「……ごめん、茅野」
若槻の声は震えていた。
手で目元を覆い、泣き笑いのような状態で深く息をつく。
「よかった。さっき、止めてもらえて」
雪解けは思いのほか静穏に訪れた。わたしは唇を噛む。
誤解は解けたけれど、罪が消えるわけじゃない。
若槻は内心で妹の選択をどう受け止めるべきか決めかねているだろうし、わたしも正しく償わなければならないと思っている。
この場で懺悔しただけで大団円だなんて、そんな虫のいい話があるはずないのだから。
「────おまえたちは、人殺しなんかじゃない」
一拍置いて、兄が静かに言った。
真剣な面持ちでわたしと若槻を見やる。彼を通して結菜のことを言っているんだろう。
「円花からその話を聞いて、綾音ちゃんと一緒に当時の記事を探したんだ」
こくりと綾音が頷く。
聞くと、20代女性の死亡記事を何件か見つけ、地域から特定、同定したという。
死因は階段からの転落や失血死などではなく、錠剤を詰まらせたことによる窒息死だったそうだ。
「窒息……?」
「つまり、ふたりがその女の人を殺してしまったと思ったあのタイミングでは、実際には生きてたんだよ」
「そう。そのときはたぶん、気を失ってただけだった」
それから意識を取り戻した彼女はそのあとのタイミングで、常用薬か何かを服用しようとしたのだろう。
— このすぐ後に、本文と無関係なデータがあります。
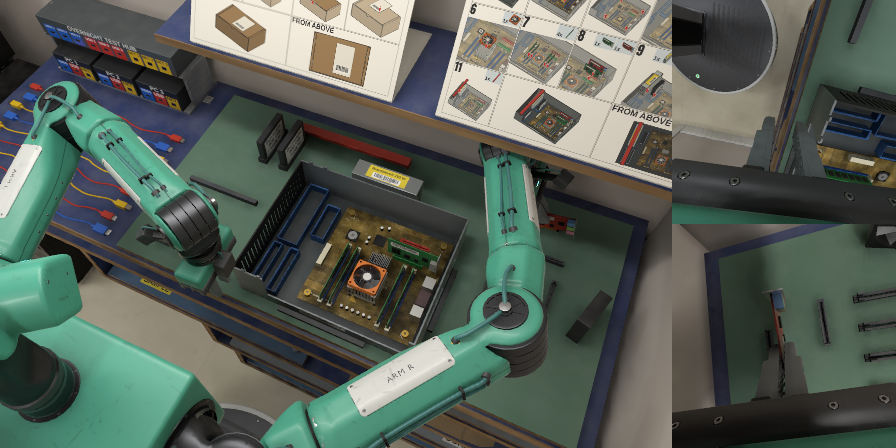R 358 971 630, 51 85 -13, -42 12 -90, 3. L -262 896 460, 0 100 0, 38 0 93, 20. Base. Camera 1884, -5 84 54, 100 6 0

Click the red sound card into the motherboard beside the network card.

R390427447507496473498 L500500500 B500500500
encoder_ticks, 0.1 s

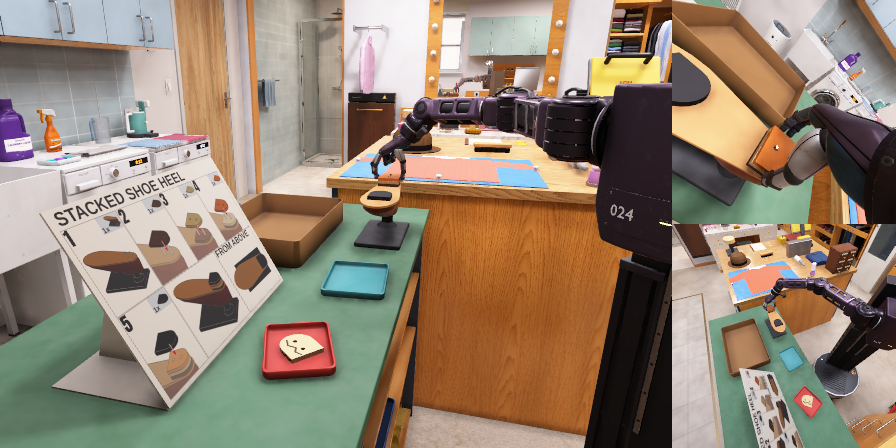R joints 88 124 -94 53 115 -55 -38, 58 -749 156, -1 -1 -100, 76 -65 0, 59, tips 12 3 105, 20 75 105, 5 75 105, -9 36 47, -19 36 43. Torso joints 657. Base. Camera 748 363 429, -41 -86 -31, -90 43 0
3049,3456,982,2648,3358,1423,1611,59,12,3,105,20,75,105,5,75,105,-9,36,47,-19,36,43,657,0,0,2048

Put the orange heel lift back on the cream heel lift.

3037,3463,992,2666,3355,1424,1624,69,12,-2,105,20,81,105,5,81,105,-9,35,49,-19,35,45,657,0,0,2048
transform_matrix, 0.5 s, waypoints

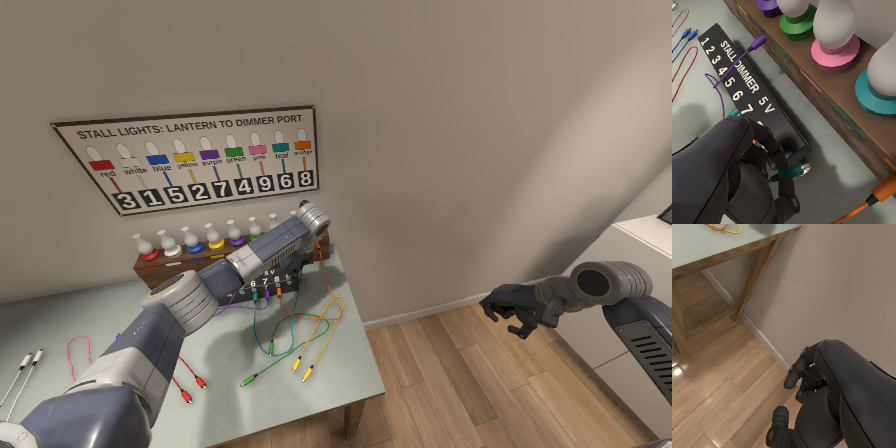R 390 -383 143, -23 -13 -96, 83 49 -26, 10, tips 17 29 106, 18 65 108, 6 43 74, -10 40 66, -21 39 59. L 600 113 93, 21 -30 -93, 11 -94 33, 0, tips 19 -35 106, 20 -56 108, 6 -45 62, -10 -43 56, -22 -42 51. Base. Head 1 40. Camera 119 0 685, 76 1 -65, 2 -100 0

警察や病院に通報するよりも先に。もしくは、呼んでもいなかったかもしれないけれど。
ともかくその際に誤嚥し、窒息してしまったことが直接の死因。
「見捨てて逃げたって事実に変わりはないけど、人殺しじゃない」
無意識のうちに止まっていた呼吸が、兄の言葉で再開する。
結果としてひとりが亡くなっている以上、喜ぶことはできないけれど、衝撃の中には安堵の気持ちが確かに存在していた。
過去に後悔があるのはわたしも若槻と同じだった。その呪縛から、少しだけ解放された気がする。
罪を忘れたわけでも、そうしていいわけでもないけれど。
目を背けても過去は変わらない。でも、その見方は変えられる。
すべてを否定してなかったことにするんじゃなく、恐れず真正面から向き合うことが、わたしがいまを生きていくための第一歩だった。
わたしにできる、唯一の償いだったんだ。
そうしなかった罰は、十分すぎるほど受けた。
過去を封じ込めた代償で手に入れた、偽りの名声もすべて失った。
罪から逃げた結果残ったのは、皮肉にも罪の意識だけだ。
だけど、もう逃げたくない。
この非現実的な出来事が、間違いを知るための機会だったなら、わたしはもう弱いままなんて嫌だ。